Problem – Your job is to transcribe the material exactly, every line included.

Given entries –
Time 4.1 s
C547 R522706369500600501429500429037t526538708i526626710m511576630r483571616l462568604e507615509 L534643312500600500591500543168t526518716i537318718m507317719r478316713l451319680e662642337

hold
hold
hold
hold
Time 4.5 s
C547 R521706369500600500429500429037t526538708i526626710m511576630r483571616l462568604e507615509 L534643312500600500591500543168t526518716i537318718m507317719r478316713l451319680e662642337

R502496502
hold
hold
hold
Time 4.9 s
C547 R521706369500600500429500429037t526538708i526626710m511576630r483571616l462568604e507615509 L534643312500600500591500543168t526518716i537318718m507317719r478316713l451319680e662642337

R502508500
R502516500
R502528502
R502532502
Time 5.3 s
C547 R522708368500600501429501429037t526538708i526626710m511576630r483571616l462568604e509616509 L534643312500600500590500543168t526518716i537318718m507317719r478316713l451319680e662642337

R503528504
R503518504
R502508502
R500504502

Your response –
Time 4.1 s
C547 R522706369500600501429500429037t526538708i526626710m511576630r483571616l462568604e507615509 L534643312500600500591500543168t526518716i537318718m507317719r478316713l451319680e662642337

hold
hold
hold
hold
Time 4.5 s
C547 R521706369500600500429500429037t526538708i526626710m511576630r483571616l462568604e507615509 L534643312500600500591500543168t526518716i537318718m507317719r478316713l451319680e662642337

R502496502
hold
hold
hold
Time 4.9 s
C547 R521706369500600500429500429037t526538708i526626710m511576630r483571616l462568604e507615509 L534643312500600500591500543168t526518716i537318718m507317719r478316713l451319680e662642337

R502508500
R502516500
R502528502
R502532502
Time 5.3 s
C547 R522708368500600501429501429037t526538708i526626710m511576630r483571616l462568604e509616509 L534643312500600500590500543168t526518716i537318718m507317719r478316713l451319680e662642337

R503528504
R503518504
R502508502
R500504502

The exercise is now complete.